Some problems may be solved along the way, but other
problems or values may be simply set aside.
• Mutatis mutandis, Kuhn’s account of scientific revolutions
includes all these features.
A few Remarks
• This suspicion is reinforced by the
observations GS makes in 6.2, where he points
out that many episodes we think of as
‘revolutionary’ in science don’t show these
features. Copernicus was not responding to a
crisis, and neither, it seems, was Darwin. No
crisis seems to be involved in the emergence
of modern genetics around 1900 (De Vries,
Bateson et al.) either.
The details of Kuhn’s Account
• During normal science we have a strongly constrained,
progressive enterprise. Which problems count, what a
good solution to them should look like, even how to go
about seeking a solution are all widely agreed on.
• A crisis develops when problems that are seen as
important resist solution and (for various reasons,
sometimes very convincing ones) it begins to appear
that no solution is possible.
• A revolution occurs when a new paradigm emerges
that seems to solve (some of) the problems that
confronted the former paradigm, and then goes on to
replace the old paradigm altogether.
The Relativism Thing, 1
• Relativism is tempting here because of the strong emphasis
Kuhn puts on the shift of values involved in a revolution (in
Ch.X Kuhn even declares, in a flight of rhetorical excess,
that post-revolution scientists are working in a different
world than pre-revolution scientists.
• A revolution develops only when the old paradigm has
‘dead-ended’; only a kind of disorderly process can resolve
this kind of situation, since the constraints we’ve been
working under have to be set aside and it’s not possible in
advance to specify which constraints will ultimately go and
which may stay. It’s all up in the air.
• But Kuhn does say that there is continuity – that some
features of theories count in their favour before and after
the revolution: we’re still doing science, after all!
Incommensurability
• Barriers to translation
– This is a bit weak, since many scientists show a pretty
good capacity to become ‘bilingual’ and move back
and forth between competing accounts/ paradigms.
• Different standards of evidence and argument.
– Detailed standards are what vary here.
– The choice between paradigms is unclear except in
the light of standards that are in dispute.
– Examples: Mechanism vs. gravity, biometricians vs.
the mechanisms of Mendelian genetics.
Relativism 2
• Kuhn recognizes increasing ‘problem solving
power’, as an example (maybe the most
important one) of continuity in standards, relative
to which the course of science as a whole can be
seen as progressive.
• Kuhn’s explanation of progress has two sides:
– The relativistic side (of course it’s progress– it led up
to our present views, after all…).
– The objective side (efficiency and problem solving
power of later paradigms).
– Can we reconcile these?
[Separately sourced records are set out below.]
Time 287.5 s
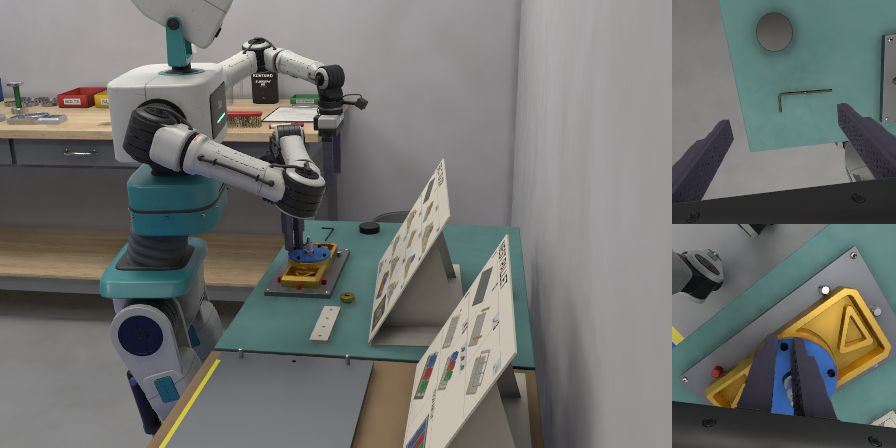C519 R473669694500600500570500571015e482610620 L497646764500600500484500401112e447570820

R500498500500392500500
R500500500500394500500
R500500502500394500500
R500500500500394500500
Reculer pour mieux sauter?
The problem of truth
• A popular, simplistic view of scientific progress involves the
accumulation of truths over time.
• This view is often abused by those who want to cast doubt on
science (e.g. by criticizing evolutionary theory because Darwin got
some things wrong).
• The idea of progress is easy when framed this way– but it’s also
clearly inapplicable to the history of science.
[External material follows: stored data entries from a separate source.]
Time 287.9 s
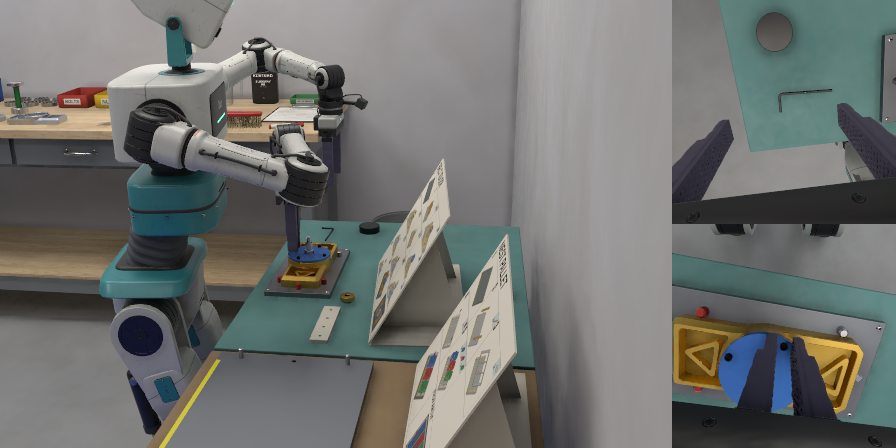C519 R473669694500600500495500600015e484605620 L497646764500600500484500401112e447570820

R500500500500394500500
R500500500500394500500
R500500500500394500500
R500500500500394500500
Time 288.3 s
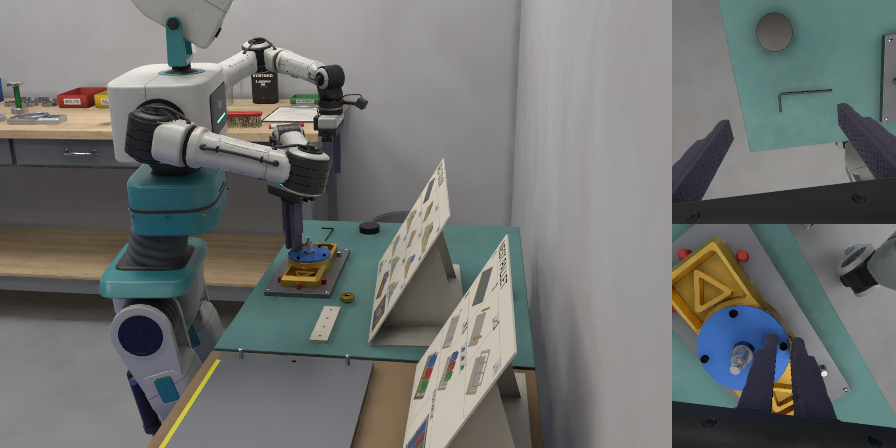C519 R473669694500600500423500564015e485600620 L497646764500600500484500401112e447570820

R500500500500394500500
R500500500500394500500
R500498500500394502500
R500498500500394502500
• If we think of physics as our model, and regard fundamental shifts
in theory (from classical to quantum, from ‘plum pudding’ to
nuclear atoms, from particles to strings) as completely shifting our
description of everything, then the notion that we are progressing
towards a true theory seems dubious– the pessimistic induction is
almost irresistible, since there’s no sign that we are really
converging towards a single basic view of what there is in physics.